Content warning: this article discusses suicide.
Martin Short spoke publicly this week, for the first time, about the death of his eldest daughter Katherine. He sat with Tracy Smith for CBS Sunday Morning and gave a New York Times interview published this week. He drew the parallel between her death and his wife’s directly.
Martin and Nancy Dolman met in 1972 in a Toronto production of Godspell. They married in 1980 and adopted three children: Katherine, Oliver, and Henry. Nancy stepped back from acting, the SCTV and Soap years behind her, to raise the family.
Nancy was diagnosed with ovarian cancer around 2007 and fought it privately for three years.

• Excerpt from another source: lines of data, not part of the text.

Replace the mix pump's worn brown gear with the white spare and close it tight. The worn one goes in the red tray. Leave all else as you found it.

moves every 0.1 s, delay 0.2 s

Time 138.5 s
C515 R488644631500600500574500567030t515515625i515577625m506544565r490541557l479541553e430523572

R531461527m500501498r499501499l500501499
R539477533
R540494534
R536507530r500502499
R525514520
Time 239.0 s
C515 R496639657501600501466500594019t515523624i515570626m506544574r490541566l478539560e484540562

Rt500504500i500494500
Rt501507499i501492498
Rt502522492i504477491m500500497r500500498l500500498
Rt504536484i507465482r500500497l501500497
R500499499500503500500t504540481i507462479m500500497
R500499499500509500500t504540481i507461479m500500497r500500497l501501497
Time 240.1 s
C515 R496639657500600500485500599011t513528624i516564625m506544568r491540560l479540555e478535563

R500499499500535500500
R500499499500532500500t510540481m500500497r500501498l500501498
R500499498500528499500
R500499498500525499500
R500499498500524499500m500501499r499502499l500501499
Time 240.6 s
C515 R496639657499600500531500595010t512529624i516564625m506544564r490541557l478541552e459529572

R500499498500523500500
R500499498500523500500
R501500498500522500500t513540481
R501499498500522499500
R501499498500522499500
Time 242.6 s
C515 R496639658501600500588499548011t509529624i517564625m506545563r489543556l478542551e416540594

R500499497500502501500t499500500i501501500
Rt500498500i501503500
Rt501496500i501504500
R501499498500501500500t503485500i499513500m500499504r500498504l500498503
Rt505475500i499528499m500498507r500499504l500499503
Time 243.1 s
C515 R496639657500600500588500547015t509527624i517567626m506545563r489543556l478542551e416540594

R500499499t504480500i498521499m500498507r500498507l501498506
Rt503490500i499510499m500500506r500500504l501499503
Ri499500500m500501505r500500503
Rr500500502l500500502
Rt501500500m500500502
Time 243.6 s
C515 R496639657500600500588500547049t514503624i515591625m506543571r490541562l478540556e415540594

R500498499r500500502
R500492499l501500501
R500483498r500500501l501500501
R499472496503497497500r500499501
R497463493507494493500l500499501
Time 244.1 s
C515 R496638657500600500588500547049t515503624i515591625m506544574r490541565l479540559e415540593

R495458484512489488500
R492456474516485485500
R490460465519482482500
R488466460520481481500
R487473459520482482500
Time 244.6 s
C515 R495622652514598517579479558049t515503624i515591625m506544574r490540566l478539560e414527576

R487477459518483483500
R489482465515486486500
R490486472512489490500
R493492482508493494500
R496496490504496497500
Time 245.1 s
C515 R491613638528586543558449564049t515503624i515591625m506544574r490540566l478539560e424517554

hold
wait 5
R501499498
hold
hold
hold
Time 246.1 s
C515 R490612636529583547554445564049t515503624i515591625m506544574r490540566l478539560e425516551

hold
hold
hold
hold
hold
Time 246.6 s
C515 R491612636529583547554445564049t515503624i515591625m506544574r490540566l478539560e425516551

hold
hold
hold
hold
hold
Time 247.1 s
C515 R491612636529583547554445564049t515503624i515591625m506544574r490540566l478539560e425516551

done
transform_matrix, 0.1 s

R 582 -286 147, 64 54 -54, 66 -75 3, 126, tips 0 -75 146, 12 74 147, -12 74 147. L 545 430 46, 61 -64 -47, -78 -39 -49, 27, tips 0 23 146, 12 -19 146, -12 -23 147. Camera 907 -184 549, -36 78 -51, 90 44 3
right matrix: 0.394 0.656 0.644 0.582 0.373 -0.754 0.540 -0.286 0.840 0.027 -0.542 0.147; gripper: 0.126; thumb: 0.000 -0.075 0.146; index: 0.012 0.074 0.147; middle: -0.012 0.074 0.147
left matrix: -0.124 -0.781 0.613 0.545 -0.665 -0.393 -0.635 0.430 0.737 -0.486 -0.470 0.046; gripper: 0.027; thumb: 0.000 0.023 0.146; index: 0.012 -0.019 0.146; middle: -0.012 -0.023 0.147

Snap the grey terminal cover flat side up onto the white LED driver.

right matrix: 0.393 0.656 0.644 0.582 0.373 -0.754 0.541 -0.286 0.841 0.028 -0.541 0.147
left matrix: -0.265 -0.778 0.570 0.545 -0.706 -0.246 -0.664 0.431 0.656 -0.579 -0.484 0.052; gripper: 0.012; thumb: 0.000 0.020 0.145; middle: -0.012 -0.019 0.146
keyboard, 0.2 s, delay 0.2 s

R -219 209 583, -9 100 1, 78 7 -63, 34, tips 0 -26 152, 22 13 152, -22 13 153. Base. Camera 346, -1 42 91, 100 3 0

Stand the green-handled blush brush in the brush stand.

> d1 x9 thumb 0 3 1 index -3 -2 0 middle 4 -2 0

She died at home in Pacific Palisades on August 21, 2010, at 58. Her last words to him were “Martin, let me go.”

Katherine Hartley Short was a clinical social worker. She earned her bachelor’s from NYU in psychology and gender studies, then her master’s in social work from USC in 2010, the same year her mother died. She worked at UCLA’s Resnick Neuropsychiatric Hospital, took pro bono cases at Public Counsel, trained at the West LA VA, and was affiliated with the Camden Center. She spent her career treating mental illness while privately living with severe mental illness of her own, including borderline personality disorder.
Katherine died by suicide on February 23, 2026, at her home in the Hollywood Hills. She was 42.
Martin said Katherine “fought for a long time with extreme mental health, borderline personality disorder, other things, and did the best she could until she couldn’t.” He framed her death the way he framed Nancy’s: Nancy said “Martin, let me go,” and Katherine, in her own way, was saying “Dad, let me go.”
He has never been in therapy. He processes grief by dictating notes. He says he’s “trying to head toward the light.”